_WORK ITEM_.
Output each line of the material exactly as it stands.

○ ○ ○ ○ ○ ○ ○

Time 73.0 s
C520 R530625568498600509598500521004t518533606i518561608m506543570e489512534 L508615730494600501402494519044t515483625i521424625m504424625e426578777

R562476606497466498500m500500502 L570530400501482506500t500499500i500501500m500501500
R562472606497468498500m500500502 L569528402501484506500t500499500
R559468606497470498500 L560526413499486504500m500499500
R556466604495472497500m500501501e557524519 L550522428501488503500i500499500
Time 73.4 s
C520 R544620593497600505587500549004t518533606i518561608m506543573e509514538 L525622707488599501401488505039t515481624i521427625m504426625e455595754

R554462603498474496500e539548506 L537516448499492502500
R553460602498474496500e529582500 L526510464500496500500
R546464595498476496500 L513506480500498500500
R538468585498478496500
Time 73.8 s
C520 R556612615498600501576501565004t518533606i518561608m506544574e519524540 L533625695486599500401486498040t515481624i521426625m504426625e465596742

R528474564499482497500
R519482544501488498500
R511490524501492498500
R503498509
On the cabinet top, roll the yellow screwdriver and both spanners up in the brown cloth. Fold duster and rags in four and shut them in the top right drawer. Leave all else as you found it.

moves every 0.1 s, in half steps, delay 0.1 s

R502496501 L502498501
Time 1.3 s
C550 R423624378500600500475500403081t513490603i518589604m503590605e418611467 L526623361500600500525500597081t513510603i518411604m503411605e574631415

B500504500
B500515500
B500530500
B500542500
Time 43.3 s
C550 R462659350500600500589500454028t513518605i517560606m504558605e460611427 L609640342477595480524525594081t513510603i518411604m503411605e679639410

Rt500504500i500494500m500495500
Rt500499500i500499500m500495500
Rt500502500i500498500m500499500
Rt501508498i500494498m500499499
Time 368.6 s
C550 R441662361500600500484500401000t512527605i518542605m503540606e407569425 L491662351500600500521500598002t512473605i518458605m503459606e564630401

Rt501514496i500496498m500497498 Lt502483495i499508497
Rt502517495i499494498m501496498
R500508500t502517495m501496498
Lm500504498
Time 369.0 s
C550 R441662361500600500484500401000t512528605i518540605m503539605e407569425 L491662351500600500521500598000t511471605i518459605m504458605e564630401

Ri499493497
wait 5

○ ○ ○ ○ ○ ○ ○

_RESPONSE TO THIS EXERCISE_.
Time 73.0 s
C520 R530625568498600509598500521004t518533606i518561608m506543570e489512534 L508615730494600501402494519044t515483625i521424625m504424625e426578777

R562476606497466498500m500500502 L570530400501482506500t500499500i500501500m500501500
R562472606497468498500m500500502 L569528402501484506500t500499500
R559468606497470498500 L560526413499486504500m500499500
R556466604495472497500m500501501e557524519 L550522428501488503500i500499500
Time 73.4 s
C520 R544620593497600505587500549004t518533606i518561608m506543573e509514538 L525622707488599501401488505039t515481624i521427625m504426625e455595754

R554462603498474496500e539548506 L537516448499492502500
R553460602498474496500e529582500 L526510464500496500500
R546464595498476496500 L513506480500498500500
R538468585498478496500
Time 73.8 s
C520 R556612615498600501576501565004t518533606i518561608m506544574e519524540 L533625695486599500401486498040t515481624i521426625m504426625e465596742

R528474564499482497500
R519482544501488498500
R511490524501492498500
R503498509
On the cabinet top, roll the yellow screwdriver and both spanners up in the brown cloth. Fold duster and rags in four and shut them in the top right drawer. Leave all else as you found it.

moves every 0.1 s, in half steps, delay 0.1 s

R502496501 L502498501
Time 1.3 s
C550 R423624378500600500475500403081t513490603i518589604m503590605e418611467 L526623361500600500525500597081t513510603i518411604m503411605e574631415

B500504500
B500515500
B500530500
B500542500
Time 43.3 s
C550 R462659350500600500589500454028t513518605i517560606m504558605e460611427 L609640342477595480524525594081t513510603i518411604m503411605e679639410

Rt500504500i500494500m500495500
Rt500499500i500499500m500495500
Rt500502500i500498500m500499500
Rt501508498i500494498m500499499
Time 368.6 s
C550 R441662361500600500484500401000t512527605i518542605m503540606e407569425 L491662351500600500521500598002t512473605i518458605m503459606e564630401

Rt501514496i500496498m500497498 Lt502483495i499508497
Rt502517495i499494498m501496498
R500508500t502517495m501496498
Lm500504498
Time 369.0 s
C550 R441662361500600500484500401000t512528605i518540605m503539605e407569425 L491662351500600500521500598000t511471605i518459605m504458605e564630401

Ri499493497
wait 5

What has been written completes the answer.